Fonte: compilação de notícias em jornais e revistas variados realizada pela Amana-Key.
Mabesa
Fonte: Revista Exame, 1/01/2003
• Recentemente, a subsidiária da mexicana Mabesa entrou no mercado de fraldas brasileiro e
agora já ocupa a segunda posição no ranking (18% das vendas).

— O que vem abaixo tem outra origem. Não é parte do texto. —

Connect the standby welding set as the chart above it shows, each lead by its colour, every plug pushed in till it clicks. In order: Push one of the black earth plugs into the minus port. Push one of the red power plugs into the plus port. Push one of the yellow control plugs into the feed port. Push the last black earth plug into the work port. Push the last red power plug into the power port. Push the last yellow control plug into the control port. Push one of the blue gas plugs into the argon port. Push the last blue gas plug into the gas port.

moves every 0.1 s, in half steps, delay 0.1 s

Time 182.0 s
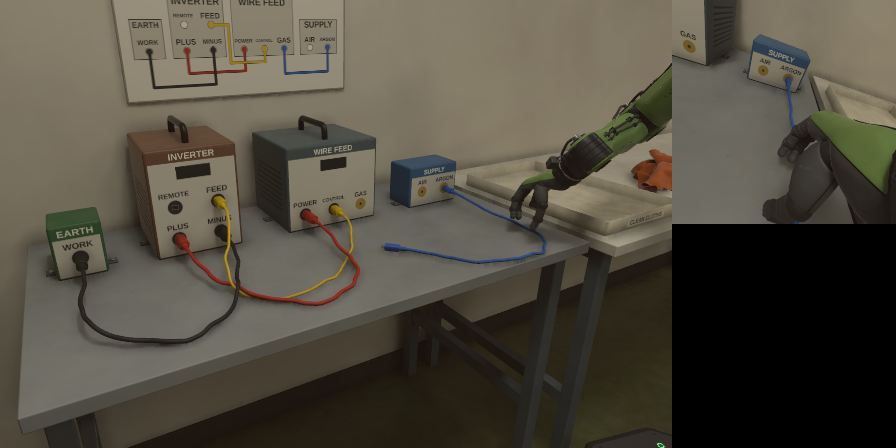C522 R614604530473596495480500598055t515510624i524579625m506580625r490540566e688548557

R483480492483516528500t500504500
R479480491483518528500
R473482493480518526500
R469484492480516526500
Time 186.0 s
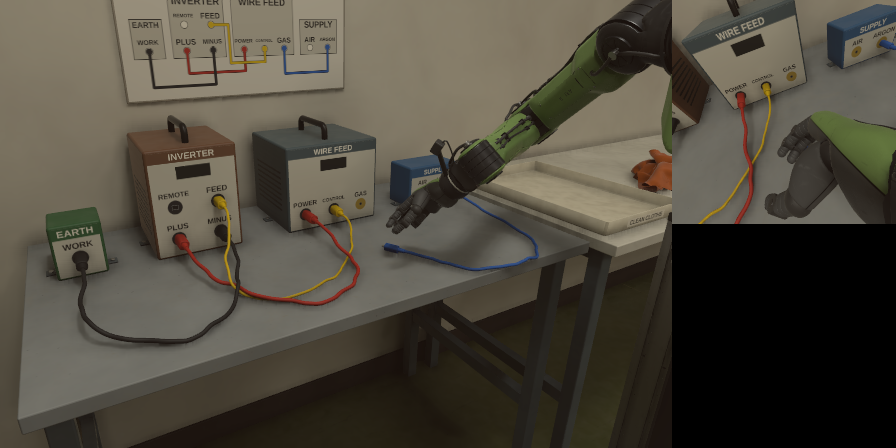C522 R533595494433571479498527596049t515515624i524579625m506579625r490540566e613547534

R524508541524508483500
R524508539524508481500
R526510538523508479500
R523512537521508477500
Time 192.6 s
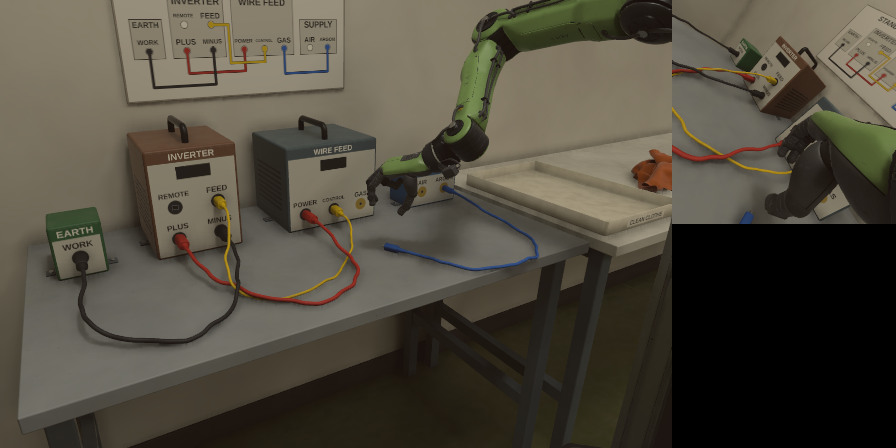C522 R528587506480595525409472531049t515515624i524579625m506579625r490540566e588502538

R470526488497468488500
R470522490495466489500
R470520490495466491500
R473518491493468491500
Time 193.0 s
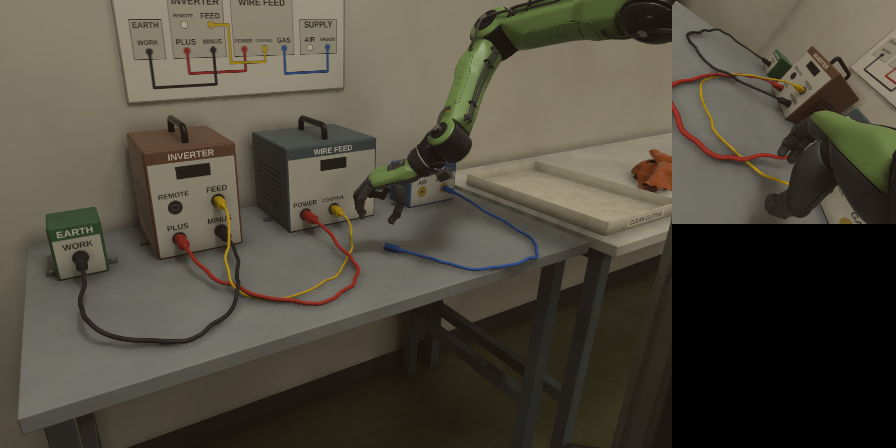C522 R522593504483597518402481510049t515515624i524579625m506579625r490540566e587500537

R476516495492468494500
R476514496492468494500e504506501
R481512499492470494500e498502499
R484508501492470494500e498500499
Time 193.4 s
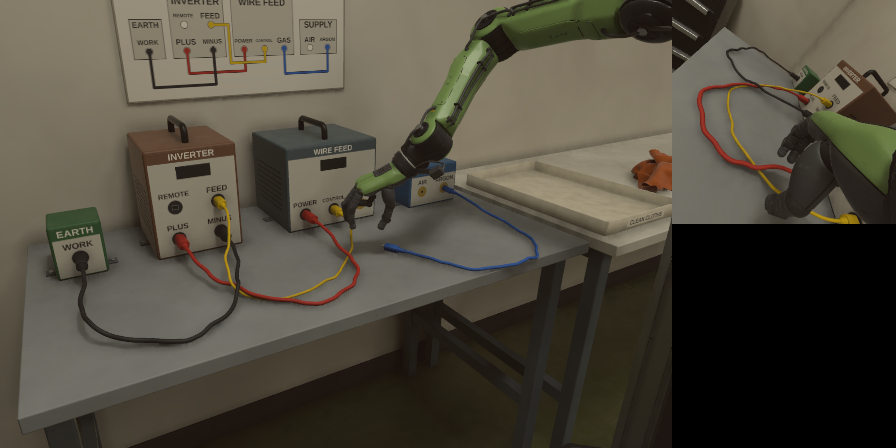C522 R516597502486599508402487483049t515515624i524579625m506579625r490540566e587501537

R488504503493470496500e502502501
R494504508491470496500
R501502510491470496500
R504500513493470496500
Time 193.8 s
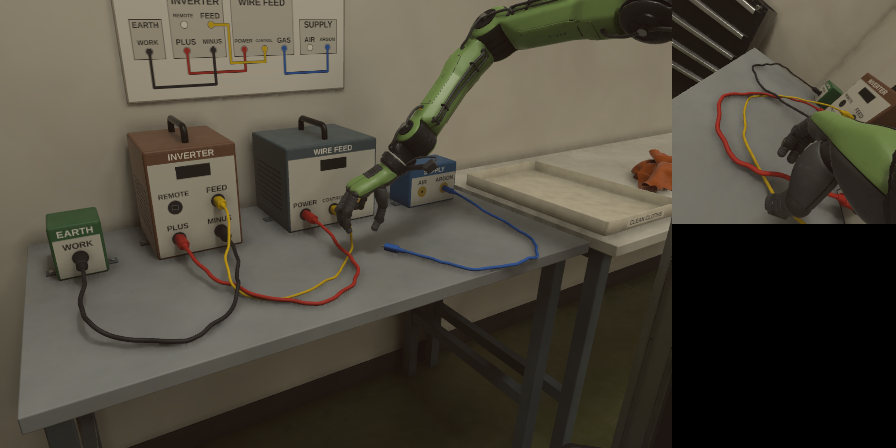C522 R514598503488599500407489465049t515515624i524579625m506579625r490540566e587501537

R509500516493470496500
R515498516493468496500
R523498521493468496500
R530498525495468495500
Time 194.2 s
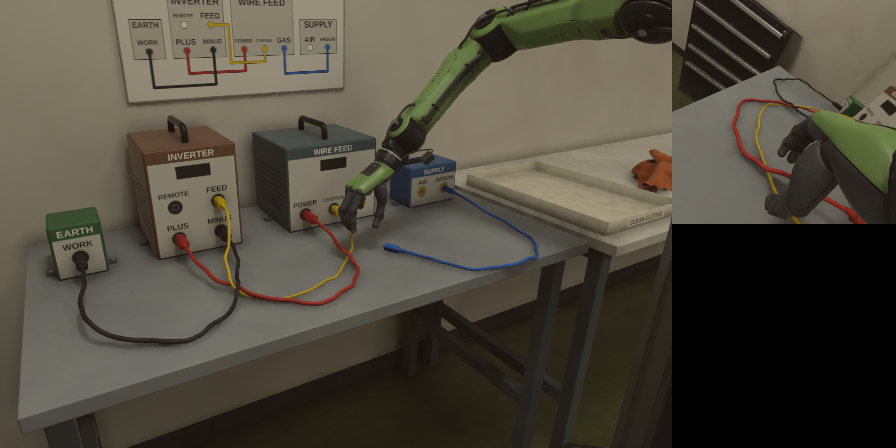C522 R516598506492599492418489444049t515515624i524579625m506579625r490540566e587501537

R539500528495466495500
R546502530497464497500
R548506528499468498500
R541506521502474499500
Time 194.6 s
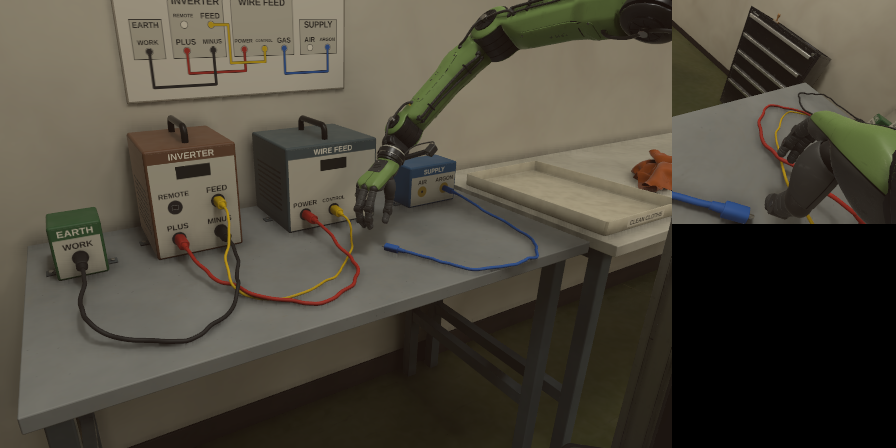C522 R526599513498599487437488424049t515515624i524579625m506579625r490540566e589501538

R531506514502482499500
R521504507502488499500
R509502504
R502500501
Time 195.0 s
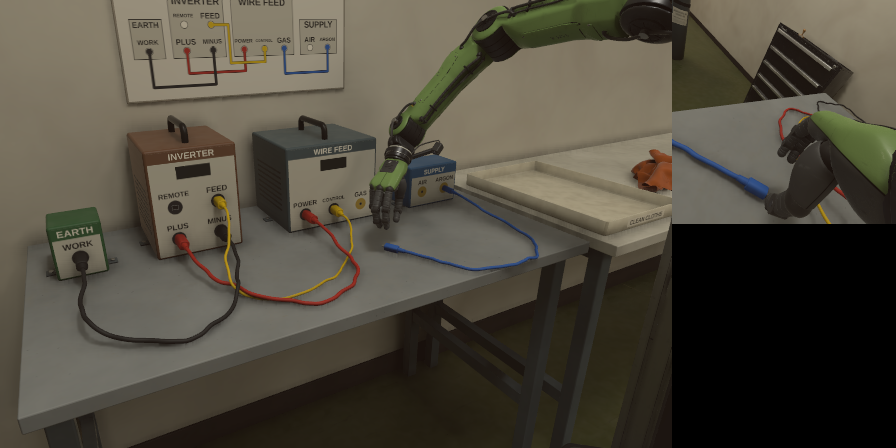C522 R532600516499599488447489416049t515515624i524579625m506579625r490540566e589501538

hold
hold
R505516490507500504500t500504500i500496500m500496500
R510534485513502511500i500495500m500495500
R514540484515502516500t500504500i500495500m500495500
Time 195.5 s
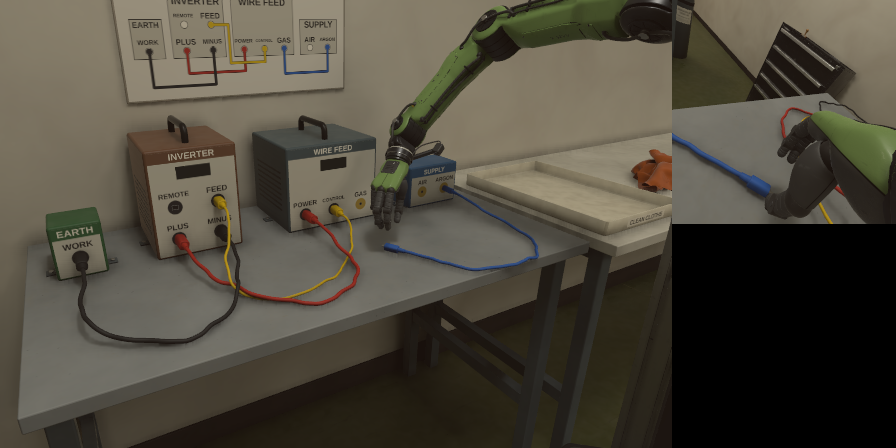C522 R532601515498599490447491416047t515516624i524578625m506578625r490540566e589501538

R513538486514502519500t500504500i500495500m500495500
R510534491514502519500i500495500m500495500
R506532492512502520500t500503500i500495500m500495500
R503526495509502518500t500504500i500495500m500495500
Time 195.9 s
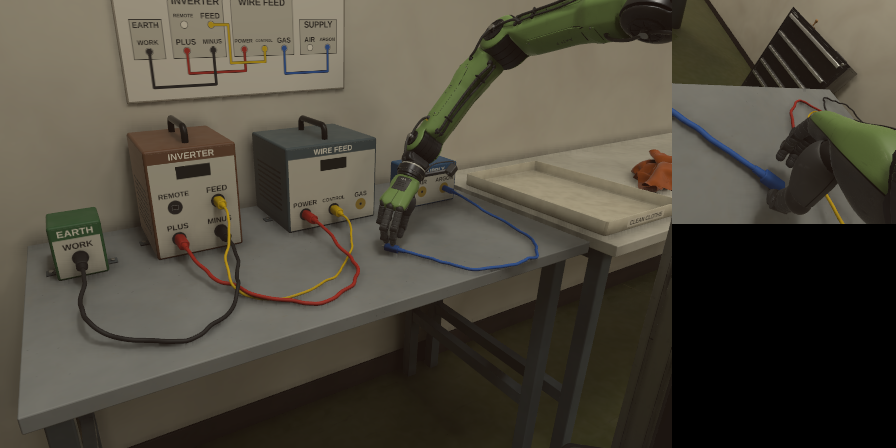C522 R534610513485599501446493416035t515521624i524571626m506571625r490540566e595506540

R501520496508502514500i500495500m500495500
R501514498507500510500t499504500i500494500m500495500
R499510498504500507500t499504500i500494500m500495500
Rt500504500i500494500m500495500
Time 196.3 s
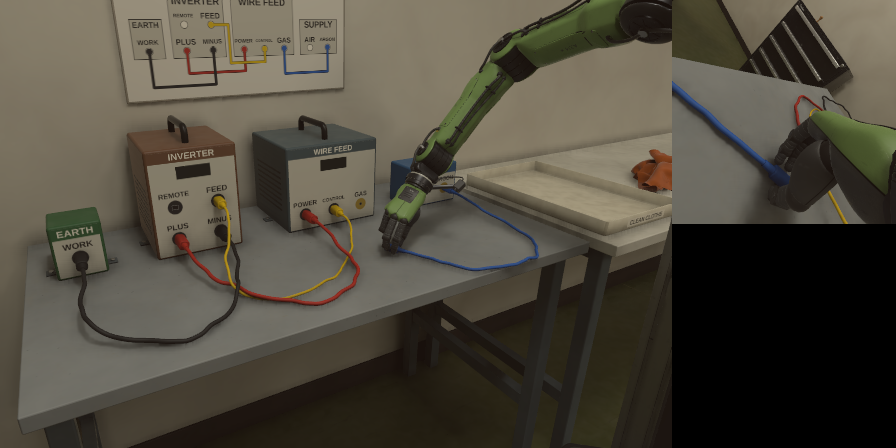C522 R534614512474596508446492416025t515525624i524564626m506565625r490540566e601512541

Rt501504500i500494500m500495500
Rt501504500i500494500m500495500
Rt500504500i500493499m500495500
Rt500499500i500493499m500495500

• Definindo o foco - “Quando começamos, o percentual de bebês que usavam fraldas era de 15%.
Era óbvio que as classes A e B já compravam, aí focamos nas classes C e D.”
• Preenchendo o vazio – “O segmento de mais baixa renda precisava de uma empresa que se
dedicasse a ele.”
• Atendendo às necessidades e às possibilidades dos clientes: As fraldas para a classe D são
vendidas em pacotes com menor número de unidades (muitos consumidores nessa faixa de
renda ganham por dia de trabalho e só podem comprar aos poucos).
Ace Seguros
Fonte: Revista Exame, 3/04/2003
• O público-alvo da maioria das seguradoras é a população de renda mais alta.
• A seguradora americana Ace Seguros, no Brasil, está indo na contramão do modelo - “Vender
seguros baratos para clientes de baixa renda é um dos pontos mais importantes de nossa
estratégia para crescer no país.“
• Como vencer os desafios da venda de seguros “massificados”?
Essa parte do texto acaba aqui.